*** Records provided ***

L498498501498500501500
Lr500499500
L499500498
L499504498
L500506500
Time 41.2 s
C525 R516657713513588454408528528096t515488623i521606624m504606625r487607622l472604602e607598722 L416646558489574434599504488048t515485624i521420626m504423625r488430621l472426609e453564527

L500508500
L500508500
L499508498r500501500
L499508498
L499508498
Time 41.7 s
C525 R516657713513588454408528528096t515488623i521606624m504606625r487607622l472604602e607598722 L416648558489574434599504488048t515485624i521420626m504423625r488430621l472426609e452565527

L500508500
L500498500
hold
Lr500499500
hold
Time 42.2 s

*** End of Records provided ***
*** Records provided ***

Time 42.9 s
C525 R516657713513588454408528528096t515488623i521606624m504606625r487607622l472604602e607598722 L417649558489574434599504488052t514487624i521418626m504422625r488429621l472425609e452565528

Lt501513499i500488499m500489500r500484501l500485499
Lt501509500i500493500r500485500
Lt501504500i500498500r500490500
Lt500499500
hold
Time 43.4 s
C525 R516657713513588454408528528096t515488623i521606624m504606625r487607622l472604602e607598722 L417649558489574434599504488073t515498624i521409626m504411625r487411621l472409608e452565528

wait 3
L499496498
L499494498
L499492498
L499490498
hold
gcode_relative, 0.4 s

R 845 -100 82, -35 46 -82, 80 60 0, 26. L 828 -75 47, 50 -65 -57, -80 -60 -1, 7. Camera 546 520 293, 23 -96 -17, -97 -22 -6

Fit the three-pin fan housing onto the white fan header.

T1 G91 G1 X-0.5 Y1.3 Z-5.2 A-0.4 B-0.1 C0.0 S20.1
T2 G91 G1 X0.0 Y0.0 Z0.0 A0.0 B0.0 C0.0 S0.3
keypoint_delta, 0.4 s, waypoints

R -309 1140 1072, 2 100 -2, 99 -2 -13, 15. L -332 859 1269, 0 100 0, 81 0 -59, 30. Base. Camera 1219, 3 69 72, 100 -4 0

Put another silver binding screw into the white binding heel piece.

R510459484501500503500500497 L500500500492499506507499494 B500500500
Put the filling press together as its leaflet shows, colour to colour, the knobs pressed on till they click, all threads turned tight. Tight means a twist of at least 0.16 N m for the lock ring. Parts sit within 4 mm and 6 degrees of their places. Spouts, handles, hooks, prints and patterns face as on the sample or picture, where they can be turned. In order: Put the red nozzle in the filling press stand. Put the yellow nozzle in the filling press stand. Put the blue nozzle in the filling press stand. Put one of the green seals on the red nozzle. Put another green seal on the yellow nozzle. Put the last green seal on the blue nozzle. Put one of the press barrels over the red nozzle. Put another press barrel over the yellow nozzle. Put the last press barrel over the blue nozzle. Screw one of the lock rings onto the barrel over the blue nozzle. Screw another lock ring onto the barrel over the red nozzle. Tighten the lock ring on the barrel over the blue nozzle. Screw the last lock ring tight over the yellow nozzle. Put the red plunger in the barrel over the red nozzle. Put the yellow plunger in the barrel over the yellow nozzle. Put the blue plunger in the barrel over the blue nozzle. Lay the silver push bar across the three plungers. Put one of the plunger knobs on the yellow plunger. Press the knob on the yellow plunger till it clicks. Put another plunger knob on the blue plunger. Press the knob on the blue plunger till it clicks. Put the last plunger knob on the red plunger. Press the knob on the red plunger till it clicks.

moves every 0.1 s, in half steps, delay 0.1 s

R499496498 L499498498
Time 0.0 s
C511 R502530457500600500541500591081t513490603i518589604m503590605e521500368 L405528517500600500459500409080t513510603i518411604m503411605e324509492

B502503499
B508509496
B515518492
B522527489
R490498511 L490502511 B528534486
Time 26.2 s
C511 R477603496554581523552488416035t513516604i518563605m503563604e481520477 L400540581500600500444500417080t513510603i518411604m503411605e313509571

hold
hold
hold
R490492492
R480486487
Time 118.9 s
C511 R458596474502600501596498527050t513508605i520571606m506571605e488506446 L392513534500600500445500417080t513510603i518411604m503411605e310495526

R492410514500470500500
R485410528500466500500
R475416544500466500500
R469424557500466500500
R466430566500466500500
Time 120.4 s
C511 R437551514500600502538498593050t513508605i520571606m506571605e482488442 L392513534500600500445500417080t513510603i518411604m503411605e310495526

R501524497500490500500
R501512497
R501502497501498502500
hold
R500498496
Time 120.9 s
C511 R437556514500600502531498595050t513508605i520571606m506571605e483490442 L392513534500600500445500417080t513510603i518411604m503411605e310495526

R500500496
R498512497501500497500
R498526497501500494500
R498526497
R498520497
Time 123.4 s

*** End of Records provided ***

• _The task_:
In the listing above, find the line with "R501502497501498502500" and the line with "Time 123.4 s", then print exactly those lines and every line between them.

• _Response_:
R501502497501498502500
hold
R500498496
Time 120.9 s
C511 R437556514500600502531498595050t513508605i520571606m506571605e483490442 L392513534500600500445500417080t513510603i518411604m503411605e310495526

R500500496
R498512497501500497500
R498526497501500494500
R498526497
R498520497
Time 123.4 s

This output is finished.